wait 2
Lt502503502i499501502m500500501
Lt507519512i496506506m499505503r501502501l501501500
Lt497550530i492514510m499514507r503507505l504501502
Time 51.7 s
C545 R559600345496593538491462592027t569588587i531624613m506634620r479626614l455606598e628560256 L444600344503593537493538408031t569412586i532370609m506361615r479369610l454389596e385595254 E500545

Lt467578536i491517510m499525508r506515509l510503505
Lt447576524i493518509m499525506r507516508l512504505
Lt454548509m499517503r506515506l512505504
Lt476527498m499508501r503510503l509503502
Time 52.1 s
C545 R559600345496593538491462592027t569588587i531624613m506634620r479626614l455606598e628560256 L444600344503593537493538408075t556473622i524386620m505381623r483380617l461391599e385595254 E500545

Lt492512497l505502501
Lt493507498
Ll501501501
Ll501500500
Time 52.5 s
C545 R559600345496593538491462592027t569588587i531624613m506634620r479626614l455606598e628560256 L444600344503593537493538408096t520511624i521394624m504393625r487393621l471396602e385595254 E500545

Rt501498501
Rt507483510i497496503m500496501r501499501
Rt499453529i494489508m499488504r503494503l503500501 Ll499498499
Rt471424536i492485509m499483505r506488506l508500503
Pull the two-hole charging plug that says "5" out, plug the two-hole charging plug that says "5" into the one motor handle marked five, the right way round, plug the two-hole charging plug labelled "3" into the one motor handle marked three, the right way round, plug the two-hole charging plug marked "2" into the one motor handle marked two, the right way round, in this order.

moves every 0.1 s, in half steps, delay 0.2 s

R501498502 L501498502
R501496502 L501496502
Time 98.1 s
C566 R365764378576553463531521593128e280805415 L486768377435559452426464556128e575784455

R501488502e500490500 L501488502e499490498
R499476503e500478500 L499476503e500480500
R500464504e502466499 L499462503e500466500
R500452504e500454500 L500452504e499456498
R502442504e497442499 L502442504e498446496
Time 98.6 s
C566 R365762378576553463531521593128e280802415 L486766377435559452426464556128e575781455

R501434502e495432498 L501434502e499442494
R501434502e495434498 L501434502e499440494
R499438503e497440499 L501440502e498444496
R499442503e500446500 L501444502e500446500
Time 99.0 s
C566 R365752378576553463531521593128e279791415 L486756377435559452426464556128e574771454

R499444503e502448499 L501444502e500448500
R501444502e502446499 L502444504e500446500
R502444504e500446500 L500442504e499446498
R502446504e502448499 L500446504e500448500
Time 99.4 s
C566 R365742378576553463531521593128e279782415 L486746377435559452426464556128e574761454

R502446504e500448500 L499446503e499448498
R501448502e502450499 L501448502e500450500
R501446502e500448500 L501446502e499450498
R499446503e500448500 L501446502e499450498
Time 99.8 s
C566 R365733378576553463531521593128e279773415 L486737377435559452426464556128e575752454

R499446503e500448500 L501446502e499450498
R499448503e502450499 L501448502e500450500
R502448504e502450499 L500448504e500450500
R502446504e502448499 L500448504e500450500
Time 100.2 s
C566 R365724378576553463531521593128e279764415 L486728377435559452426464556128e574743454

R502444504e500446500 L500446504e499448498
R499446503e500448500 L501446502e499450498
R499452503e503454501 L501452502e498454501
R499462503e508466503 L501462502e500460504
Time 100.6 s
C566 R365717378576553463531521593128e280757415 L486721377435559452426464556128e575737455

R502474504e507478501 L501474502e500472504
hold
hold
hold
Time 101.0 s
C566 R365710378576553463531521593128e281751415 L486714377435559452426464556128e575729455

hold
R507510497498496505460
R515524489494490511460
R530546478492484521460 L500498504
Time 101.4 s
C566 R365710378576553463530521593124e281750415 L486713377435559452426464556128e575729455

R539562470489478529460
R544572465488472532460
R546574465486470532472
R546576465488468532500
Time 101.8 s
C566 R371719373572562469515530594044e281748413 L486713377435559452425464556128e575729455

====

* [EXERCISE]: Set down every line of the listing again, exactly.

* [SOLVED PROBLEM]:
wait 2
Lt502503502i499501502m500500501
Lt507519512i496506506m499505503r501502501l501501500
Lt497550530i492514510m499514507r503507505l504501502
Time 51.7 s
C545 R559600345496593538491462592027t569588587i531624613m506634620r479626614l455606598e628560256 L444600344503593537493538408031t569412586i532370609m506361615r479369610l454389596e385595254 E500545

Lt467578536i491517510m499525508r506515509l510503505
Lt447576524i493518509m499525506r507516508l512504505
Lt454548509m499517503r506515506l512505504
Lt476527498m499508501r503510503l509503502
Time 52.1 s
C545 R559600345496593538491462592027t569588587i531624613m506634620r479626614l455606598e628560256 L444600344503593537493538408075t556473622i524386620m505381623r483380617l461391599e385595254 E500545

Lt492512497l505502501
Lt493507498
Ll501501501
Ll501500500
Time 52.5 s
C545 R559600345496593538491462592027t569588587i531624613m506634620r479626614l455606598e628560256 L444600344503593537493538408096t520511624i521394624m504393625r487393621l471396602e385595254 E500545

Rt501498501
Rt507483510i497496503m500496501r501499501
Rt499453529i494489508m499488504r503494503l503500501 Ll499498499
Rt471424536i492485509m499483505r506488506l508500503
Pull the two-hole charging plug that says "5" out, plug the two-hole charging plug that says "5" into the one motor handle marked five, the right way round, plug the two-hole charging plug labelled "3" into the one motor handle marked three, the right way round, plug the two-hole charging plug marked "2" into the one motor handle marked two, the right way round, in this order.

moves every 0.1 s, in half steps, delay 0.2 s

R501498502 L501498502
R501496502 L501496502
Time 98.1 s
C566 R365764378576553463531521593128e280805415 L486768377435559452426464556128e575784455

R501488502e500490500 L501488502e499490498
R499476503e500478500 L499476503e500480500
R500464504e502466499 L499462503e500466500
R500452504e500454500 L500452504e499456498
R502442504e497442499 L502442504e498446496
Time 98.6 s
C566 R365762378576553463531521593128e280802415 L486766377435559452426464556128e575781455

R501434502e495432498 L501434502e499442494
R501434502e495434498 L501434502e499440494
R499438503e497440499 L501440502e498444496
R499442503e500446500 L501444502e500446500
Time 99.0 s
C566 R365752378576553463531521593128e279791415 L486756377435559452426464556128e574771454

R499444503e502448499 L501444502e500448500
R501444502e502446499 L502444504e500446500
R502444504e500446500 L500442504e499446498
R502446504e502448499 L500446504e500448500
Time 99.4 s
C566 R365742378576553463531521593128e279782415 L486746377435559452426464556128e574761454

R502446504e500448500 L499446503e499448498
R501448502e502450499 L501448502e500450500
R501446502e500448500 L501446502e499450498
R499446503e500448500 L501446502e499450498
Time 99.8 s
C566 R365733378576553463531521593128e279773415 L486737377435559452426464556128e575752454

R499446503e500448500 L501446502e499450498
R499448503e502450499 L501448502e500450500
R502448504e502450499 L500448504e500450500
R502446504e502448499 L500448504e500450500
Time 100.2 s
C566 R365724378576553463531521593128e279764415 L486728377435559452426464556128e574743454

R502444504e500446500 L500446504e499448498
R499446503e500448500 L501446502e499450498
R499452503e503454501 L501452502e498454501
R499462503e508466503 L501462502e500460504
Time 100.6 s
C566 R365717378576553463531521593128e280757415 L486721377435559452426464556128e575737455

R502474504e507478501 L501474502e500472504
hold
hold
hold
Time 101.0 s
C566 R365710378576553463531521593128e281751415 L486714377435559452426464556128e575729455

hold
R507510497498496505460
R515524489494490511460
R530546478492484521460 L500498504
Time 101.4 s
C566 R365710378576553463530521593124e281750415 L486713377435559452426464556128e575729455

R539562470489478529460
R544572465488472532460
R546574465486470532472
R546576465488468532500
Time 101.8 s
C566 R371719373572562469515530594044e281748413 L486713377435559452425464556128e575729455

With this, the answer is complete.